A SOCIEDADE DOS ADVOGADOS CRIMINAIS DO ESTADO DO RIO DE JANEIRO (SACERJ), por ocasião do Dia Nacional da luta Antimanicomial no Brasil – 18 de maio – vem a público manifestar seu apoio ao movimento e sua preocupação pelas novas diretrizes tomadas pelo poder público.
No final da década de 70, na esteira dos movimentos sociais e políticos que combatiam a ditadura civil-militar que o Brasil atravessava, como a Reforma Sanitária Brasileira - que criou o SUS, e inspirados por outros movimentos internacionais do campo da Saúde Mental, particularmente a Psiquiatria Democrática italiana liderada por Franco Basaglia, grupos como o Movimento de Trabalhadores da Saúde Mental iniciaram uma série de críticas ao deplorável estado dos manicômios: violência, abandono, internações excessivas, indiscriminadas e involuntárias, venda de cadáveres para laboratórios sem o consentimento das famílias, condições precárias de higiene e alimentação, verdadeiros depósitos humanos.

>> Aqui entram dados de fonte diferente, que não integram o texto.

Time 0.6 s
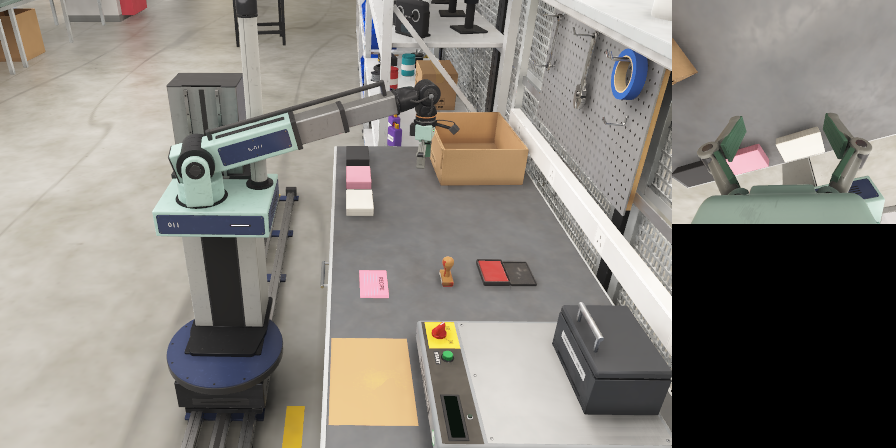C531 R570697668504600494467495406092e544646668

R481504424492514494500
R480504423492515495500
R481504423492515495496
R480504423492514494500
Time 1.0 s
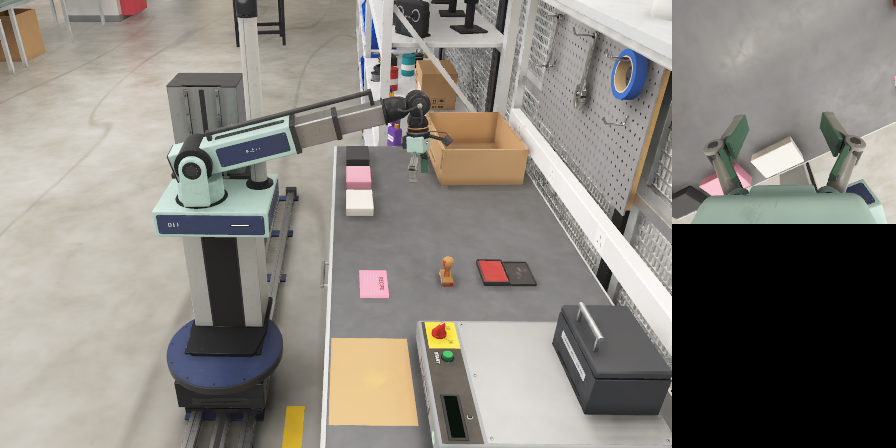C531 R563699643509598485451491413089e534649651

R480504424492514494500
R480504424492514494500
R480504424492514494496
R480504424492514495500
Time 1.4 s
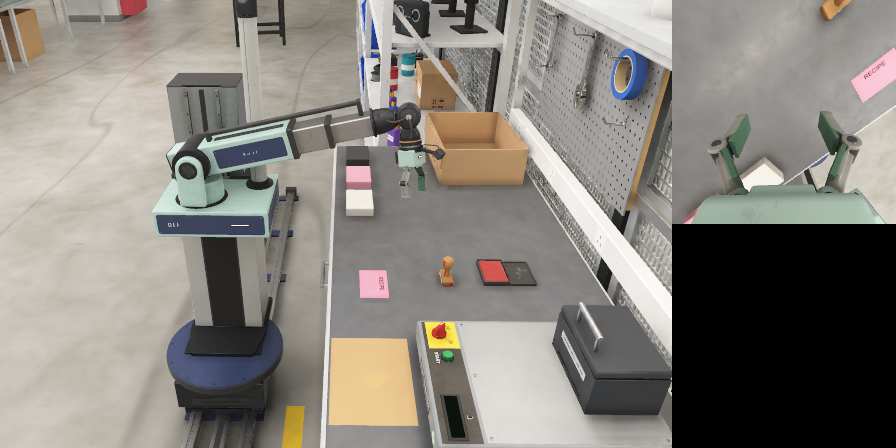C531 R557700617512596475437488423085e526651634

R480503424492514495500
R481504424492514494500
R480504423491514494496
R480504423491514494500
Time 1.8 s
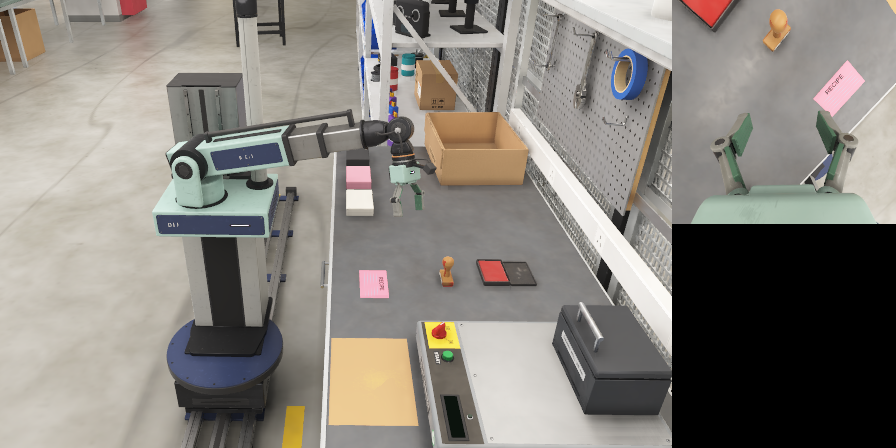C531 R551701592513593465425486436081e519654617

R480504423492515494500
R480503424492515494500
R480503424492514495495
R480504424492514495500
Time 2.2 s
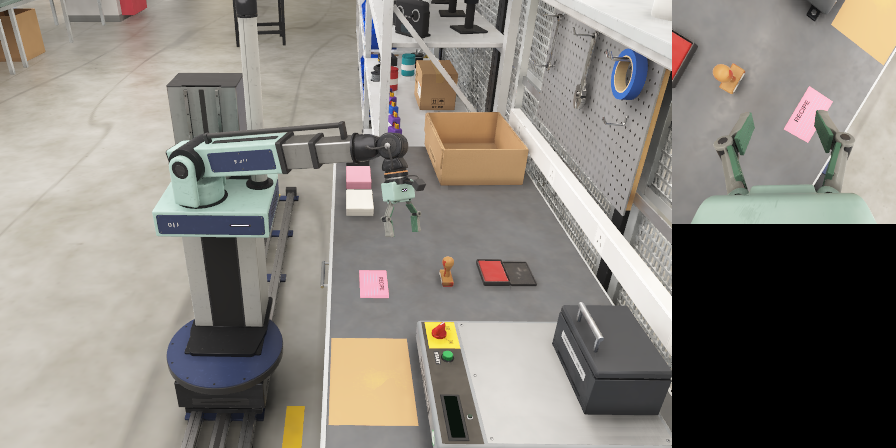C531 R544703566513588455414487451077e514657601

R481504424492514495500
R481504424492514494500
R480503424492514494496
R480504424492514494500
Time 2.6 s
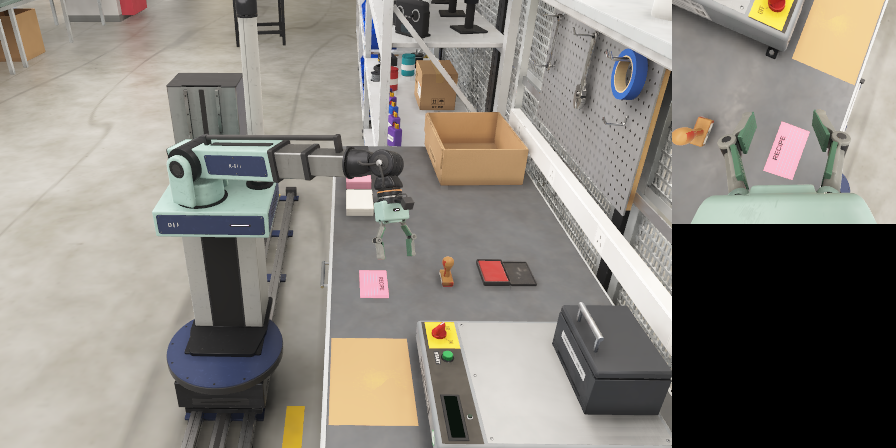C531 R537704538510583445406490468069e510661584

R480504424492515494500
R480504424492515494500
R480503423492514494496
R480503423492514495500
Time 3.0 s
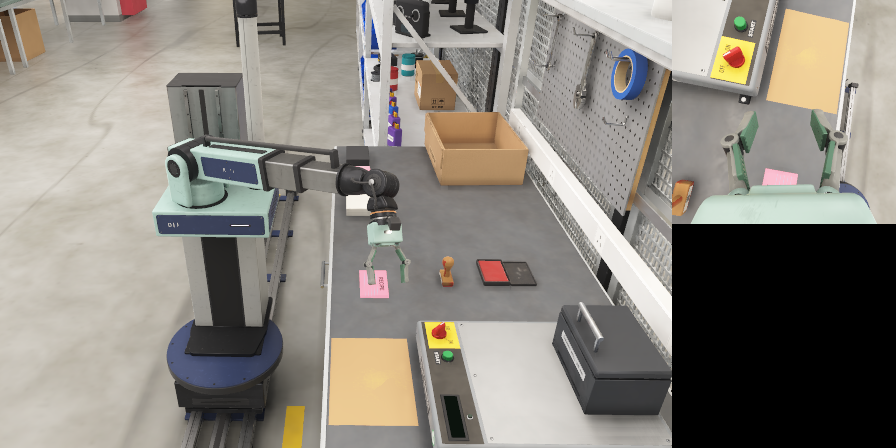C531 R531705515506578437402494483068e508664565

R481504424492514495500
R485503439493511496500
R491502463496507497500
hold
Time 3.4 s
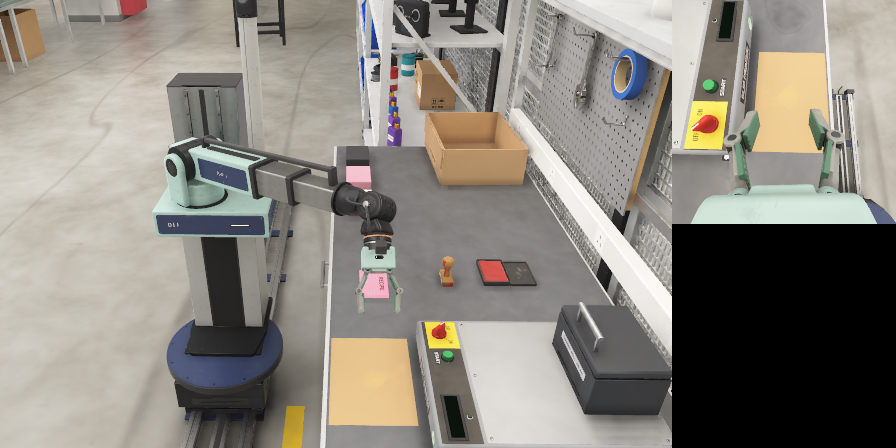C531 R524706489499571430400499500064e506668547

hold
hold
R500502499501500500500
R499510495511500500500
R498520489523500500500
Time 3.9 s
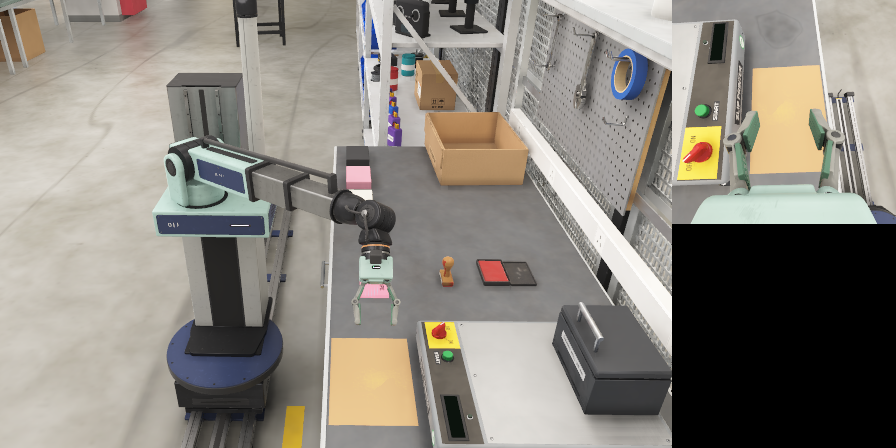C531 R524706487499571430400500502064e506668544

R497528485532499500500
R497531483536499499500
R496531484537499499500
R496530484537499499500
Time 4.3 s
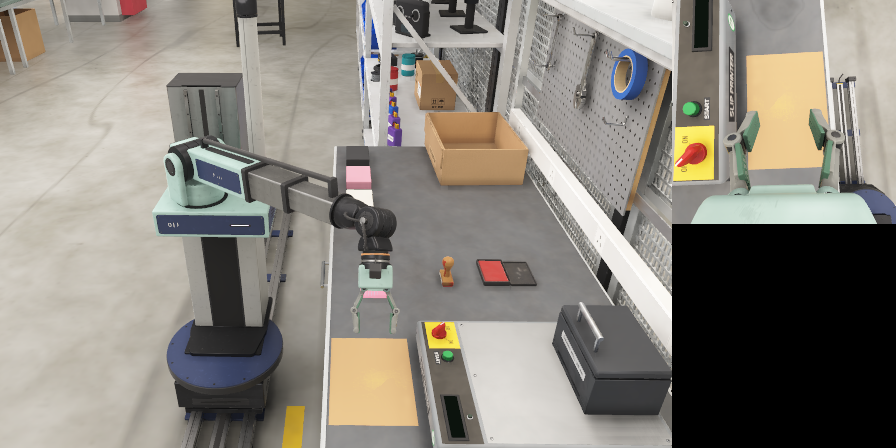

Iniciava-se a Luta Antimanicomial e a Reforma Psiquiátrica Brasileira, que substituiu gradativamente o modelo de internação por uma rede de serviços de atenção psicossocial, possibilitando e garantindo o convívio dos pacientes em sociedade, que teve força legal a partir da vigência da Lei no 10.216/2001, em atenção ao princípio da dignidade da pessoa humana.
Embora visíveis, as mudanças teóricas e práticas na área da saúde mental – apesar dos conhecidos problemas estruturais e da resistência dos setores mais conservadores –, no campo penal as medidas de segurança pouco sofreram alterações. A justiça criminal continuou a operar com os critérios ultrapassados, ancorada na segregação, cega às necessárias mudanças.
Desse modo, é com bastante desassossego que recebemos a Nota Técnica no 11/2019 do Ministério da Saúde, de teor assombroso, repudiada pelo Conselho Federal de Psicologia, por diversas entidades e movimentos sociais, na contramão dos estudos científicos uníssonos nas críticas às instituições totais. O documento extingue o fechamento dos Hospitais Psiquiátricos, preconiza a internação de crianças, o financiamento de aparelhos de eletrochoque pelo SUS, extingue a Política Nacional de Redução de Danos, direciona investimento às religiosas e moralistas “Comunidades Terapêuticas” e ainda declara oposição à legalização das drogas.
Nesse estado de coisas, a SACERJ presta solidariedade ao Movimento em seu dia e endossa a resistência aos discursos segregacionistas e punitivistas, que não trouxeram na história a cura, mas sim dor e sofrimento, sobretudo contra os mais vulneráveis. Como afirmou Basaglia no 1o Congresso de Criminologia Crítica da América Latina, em Maracaibo: “se queremos combater a marginalidade e os desvios, devemos fazer na estrutura social e não como fenômeno isolado que se pretende passar como simples anomalias individuais, onde só uma porcentagem da população tem a desgraça de ser o alvo”.